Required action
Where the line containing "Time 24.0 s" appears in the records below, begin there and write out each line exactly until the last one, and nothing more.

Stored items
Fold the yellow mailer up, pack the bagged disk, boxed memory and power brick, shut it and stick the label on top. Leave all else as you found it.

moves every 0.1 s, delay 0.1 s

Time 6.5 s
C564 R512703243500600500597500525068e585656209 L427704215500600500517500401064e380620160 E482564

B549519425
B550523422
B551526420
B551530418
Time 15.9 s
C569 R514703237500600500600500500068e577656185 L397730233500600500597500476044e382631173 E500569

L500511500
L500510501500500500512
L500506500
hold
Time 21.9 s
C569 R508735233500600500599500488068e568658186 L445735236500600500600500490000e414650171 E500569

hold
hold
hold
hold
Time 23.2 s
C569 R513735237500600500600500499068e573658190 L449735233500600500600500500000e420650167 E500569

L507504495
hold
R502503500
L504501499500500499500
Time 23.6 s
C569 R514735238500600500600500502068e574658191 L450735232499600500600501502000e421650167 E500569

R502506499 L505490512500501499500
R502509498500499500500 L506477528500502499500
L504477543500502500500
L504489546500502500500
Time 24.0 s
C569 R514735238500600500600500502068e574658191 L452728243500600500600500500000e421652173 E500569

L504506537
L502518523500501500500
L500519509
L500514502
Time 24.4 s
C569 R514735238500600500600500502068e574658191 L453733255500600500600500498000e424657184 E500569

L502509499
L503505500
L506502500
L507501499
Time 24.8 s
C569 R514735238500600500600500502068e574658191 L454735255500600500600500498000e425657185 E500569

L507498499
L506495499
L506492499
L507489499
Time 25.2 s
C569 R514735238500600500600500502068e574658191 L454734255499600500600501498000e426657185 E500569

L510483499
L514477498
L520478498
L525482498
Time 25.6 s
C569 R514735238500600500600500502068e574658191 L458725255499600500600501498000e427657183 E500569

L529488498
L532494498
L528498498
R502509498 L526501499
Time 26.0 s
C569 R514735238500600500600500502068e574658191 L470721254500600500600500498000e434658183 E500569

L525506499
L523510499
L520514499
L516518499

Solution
Time 24.0 s
C569 R514735238500600500600500502068e574658191 L452728243500600500600500500000e421652173 E500569

L504506537
L502518523500501500500
L500519509
L500514502
Time 24.4 s
C569 R514735238500600500600500502068e574658191 L453733255500600500600500498000e424657184 E500569

L502509499
L503505500
L506502500
L507501499
Time 24.8 s
C569 R514735238500600500600500502068e574658191 L454735255500600500600500498000e425657185 E500569

L507498499
L506495499
L506492499
L507489499
Time 25.2 s
C569 R514735238500600500600500502068e574658191 L454734255499600500600501498000e426657185 E500569

L510483499
L514477498
L520478498
L525482498
Time 25.6 s
C569 R514735238500600500600500502068e574658191 L458725255499600500600501498000e427657183 E500569

L529488498
L532494498
L528498498
R502509498 L526501499
Time 26.0 s
C569 R514735238500600500600500502068e574658191 L470721254500600500600500498000e434658183 E500569

L525506499
L523510499
L520514499
L516518499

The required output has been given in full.